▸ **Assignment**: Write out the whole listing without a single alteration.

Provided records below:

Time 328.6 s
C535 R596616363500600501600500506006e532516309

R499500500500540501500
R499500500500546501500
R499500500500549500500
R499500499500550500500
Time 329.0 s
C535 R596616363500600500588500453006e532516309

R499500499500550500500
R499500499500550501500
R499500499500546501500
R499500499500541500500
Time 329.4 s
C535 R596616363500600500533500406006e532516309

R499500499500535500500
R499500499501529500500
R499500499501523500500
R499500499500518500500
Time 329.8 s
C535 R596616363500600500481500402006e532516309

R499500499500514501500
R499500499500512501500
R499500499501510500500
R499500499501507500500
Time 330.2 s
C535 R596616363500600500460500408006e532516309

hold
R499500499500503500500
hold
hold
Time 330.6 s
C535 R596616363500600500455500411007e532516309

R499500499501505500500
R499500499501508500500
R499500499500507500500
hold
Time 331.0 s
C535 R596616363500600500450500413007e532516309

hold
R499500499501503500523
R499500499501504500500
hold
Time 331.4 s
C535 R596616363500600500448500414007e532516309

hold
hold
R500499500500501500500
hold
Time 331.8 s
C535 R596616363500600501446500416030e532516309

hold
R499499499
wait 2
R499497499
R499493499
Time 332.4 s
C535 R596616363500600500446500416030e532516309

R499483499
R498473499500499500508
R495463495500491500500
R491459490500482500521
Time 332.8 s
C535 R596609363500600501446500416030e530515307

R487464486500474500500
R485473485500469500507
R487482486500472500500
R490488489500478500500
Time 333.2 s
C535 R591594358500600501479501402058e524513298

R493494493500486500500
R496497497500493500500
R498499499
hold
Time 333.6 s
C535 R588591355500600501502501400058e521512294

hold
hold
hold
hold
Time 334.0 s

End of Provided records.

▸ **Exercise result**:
Time 328.6 s
C535 R596616363500600501600500506006e532516309

R499500500500540501500
R499500500500546501500
R499500500500549500500
R499500499500550500500
Time 329.0 s
C535 R596616363500600500588500453006e532516309

R499500499500550500500
R499500499500550501500
R499500499500546501500
R499500499500541500500
Time 329.4 s
C535 R596616363500600500533500406006e532516309

R499500499500535500500
R499500499501529500500
R499500499501523500500
R499500499500518500500
Time 329.8 s
C535 R596616363500600500481500402006e532516309

R499500499500514501500
R499500499500512501500
R499500499501510500500
R499500499501507500500
Time 330.2 s
C535 R596616363500600500460500408006e532516309

hold
R499500499500503500500
hold
hold
Time 330.6 s
C535 R596616363500600500455500411007e532516309

R499500499501505500500
R499500499501508500500
R499500499500507500500
hold
Time 331.0 s
C535 R596616363500600500450500413007e532516309

hold
R499500499501503500523
R499500499501504500500
hold
Time 331.4 s
C535 R596616363500600500448500414007e532516309

hold
hold
R500499500500501500500
hold
Time 331.8 s
C535 R596616363500600501446500416030e532516309

hold
R499499499
wait 2
R499497499
R499493499
Time 332.4 s
C535 R596616363500600500446500416030e532516309

R499483499
R498473499500499500508
R495463495500491500500
R491459490500482500521
Time 332.8 s
C535 R596609363500600501446500416030e530515307

R487464486500474500500
R485473485500469500507
R487482486500472500500
R490488489500478500500
Time 333.2 s
C535 R591594358500600501479501402058e524513298

R493494493500486500500
R496497497500493500500
R498499499
hold
Time 333.6 s
C535 R588591355500600501502501400058e521512294

hold
hold
hold
hold
Time 334.0 s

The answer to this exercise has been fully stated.